• The_Decryptor@aussie.zone
    link
    fedilink
    English
    arrow-up
    1
    ·
    8 hours ago

    So one of the problems is the size of a “physical page”, on a stock x86 system that’s only 4KiB. If you allocate just 1MiB of RAM you need to back that with 256 “page table entries”, and to then load a virtual address within that allocation you need to walk that list of 256 entries to find the physical address in RAM that the CPU needs to request.

    Of course these days an app is more likely to use 1 GiB of RAM, that’s a mere 262,144 page table entries to scan through, on each memory load.

    Oh but then we’re also not running a single process, there’s multiple processes on the system, so there will be several million of these entries, each one indexed by address (Which can be duplicated, each process has its own private view of the address space), and then by process ID to disambiguate which entry belongs to each process.

    That’s where the TLB comes in handy, to avoid the million or so indexing operations on each and every memory load.

    But caching alone can’t solve everything, you need a smarter way to perform bookkeeping than simply using a flat list for when you don’t have a cached result. So the OS breaks down those mappings into smaller chunks and then provides a table that maps address ranges to those chunks. An OS might cap a list of PTEs at 4096 and have another table index that, so to resolve an address the CPU checks which block of PTEs to load from the first table and then only has to scan the list it points to.

    Like this, this is a 2 level scheme that Intel CPUs used before the Pentium Pro (iirc), the top 10 bits of an address selected an entry in the “page directory”, the CPU loads that and uses the next 10 bits to select the group of PTEs from that list, following that link that it finds the actual PTEs that describe the mappings and then it can scan that list to find the specific matching entry that describes the physical address to load (And it then promptly caches the result to avoid doing that again)

    So yes, for a given page size and CPU you have a fixed number of walks regardless of where the address lives in memory, but we also have more memory now. And much like a hoarder, the more space we have to store things, the more things we do store, and the more disorganised it gets. And even if you do clear a spot, the next thing you want to store might not fit there and you end up storing it someplace else. If you end up bouncing around looking for things you end up thrashing the TLB, throwing out cached entries you still need so now need to perform the entire table walk again (Just to invariably throw that result away soon after).
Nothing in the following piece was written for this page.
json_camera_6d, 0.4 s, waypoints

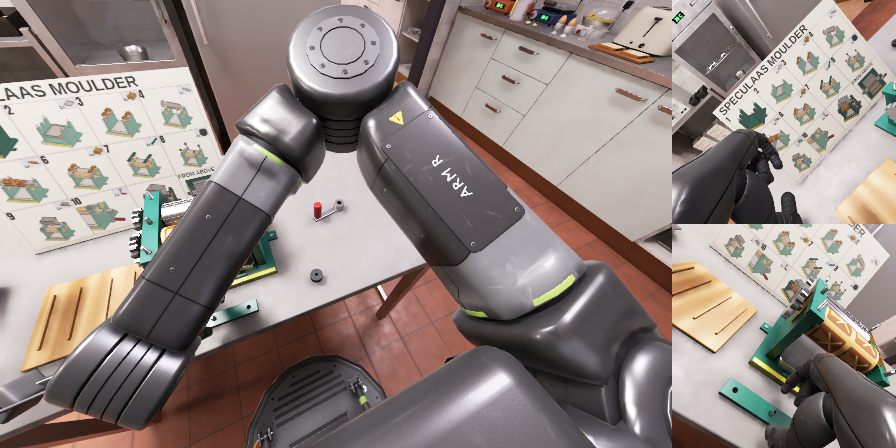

    Basically, you need to defrag your RAM periodically so that the mappings don’t get too complex and slow things down (Same is true for SSDs btw, you still need to defrag them to clean up the filesystem metadata itself, just less often than HDDs). Meta have been working on improvements to how Linux handles all this stuff (page table layout and memory compaction) for a while because they were seeing some of their long-lived servers ending up spending about 20% of CPU time simply wasted on doing repetitive walks due to a highly fragmented address space.